9 Comments for this entry

  • John D

    Do you have any more detail on this? I am very new to LCES 8.0 and I am having a tough time getting this to work.

    Thanks in advance!

  • Rolando

    @John,

    I can definitely get into more details. I need to know, however, where is it that you’re stuck at. As I mentioned at the beginning, there are certain things you need to understand before being able to follow this post. I just decided not to get into those details because then this post would be even longer :) I’ll be very glad to help you, just let me know where to start.

  • John D

    Roland,

    Thank you for your time. I am actually stuck at number 2. I think I have a good idea on the rest and have some of those parts built but Number 2 is it right now.

    Thanks in advance!

    John

  • John D

    @Roland,

    Is there any way you could provide me with a .lca file that I could take a look at? I am really under the gun to get this project complete.

    Thanks!!

    John

  • Rolando

    @John,

    To extract the form’s XML data and place it into an XML variable, all you have to do is use the same “SetValue” activity (first activity of the process) and add a list entry that relfeces the following:

    Location = /process_data/xmlData

    Expression = /process_data/@inDocData

    By doing this LiveCycle will know that all you want is the XML part of inDocData variable and will assign it to xmlData.

  • Riccardo

    hi,

    I was wondering are you Rolando Pagunsan Lopez?
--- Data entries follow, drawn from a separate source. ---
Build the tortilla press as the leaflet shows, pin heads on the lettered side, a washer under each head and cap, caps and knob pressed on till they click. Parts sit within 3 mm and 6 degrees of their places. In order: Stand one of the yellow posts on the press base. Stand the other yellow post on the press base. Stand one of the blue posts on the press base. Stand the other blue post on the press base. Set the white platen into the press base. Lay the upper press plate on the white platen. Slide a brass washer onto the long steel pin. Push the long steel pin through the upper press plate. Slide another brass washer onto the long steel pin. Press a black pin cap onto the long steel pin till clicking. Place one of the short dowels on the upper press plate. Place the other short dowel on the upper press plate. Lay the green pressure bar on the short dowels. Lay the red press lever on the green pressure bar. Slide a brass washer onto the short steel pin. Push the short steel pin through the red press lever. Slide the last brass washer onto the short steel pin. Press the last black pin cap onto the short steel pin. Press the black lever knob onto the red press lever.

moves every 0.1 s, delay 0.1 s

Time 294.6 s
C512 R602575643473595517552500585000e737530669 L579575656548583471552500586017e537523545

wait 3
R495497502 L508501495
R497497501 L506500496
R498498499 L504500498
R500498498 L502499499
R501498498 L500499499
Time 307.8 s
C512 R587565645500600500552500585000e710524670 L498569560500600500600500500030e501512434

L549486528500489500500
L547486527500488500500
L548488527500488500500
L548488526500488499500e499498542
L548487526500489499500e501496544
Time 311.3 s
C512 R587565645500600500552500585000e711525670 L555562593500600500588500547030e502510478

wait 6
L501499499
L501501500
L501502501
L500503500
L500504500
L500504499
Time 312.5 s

    if you are I’m Riccardo D.L. hope you remember me

  • Elaine

    Hi Roland, thanks for this post. Can you provide more detail on the main process? Is it connected to the render process or does your main process only refer to the render process? Thanks

  • bpmuser

    Hi Ronaldo,
    I am able to prepopulate data on the form. however I have a question where I need to get the current user info at every stage..ie., I am getting the originator info by prepoulation, but in stage 2 I need to also get the current user who logged in to the system..Is this possible?
    Hope I iwll get response..
    Thanks in advance!

  • Rolando

    There are different ways you can achieve that, but I think you’re a bit confused here. Normally the initiator is completely unknown until the form is rendered because you have a range of possible users that can login to the system and open the form. After stage one, however you’re using the “Assign Task” this means you somehow need to know the user prior to rendering the form in order to “assign” the task. Therefore, you don’t need to inject the user info at rendering time, but you can do that before the “Assign Task”.

    So, in a nutshell, once the first user submits the form:
    - you get the next user’s info
    - using Xpath you assign the values you want from the next user to the XML data of the form
    - then you use the assign task
    Once the form is rendered the next time it will have the new user’s info.

    This applies to whether you hard-code the user in the assign task or even if you use a variable to dynamically assign the user.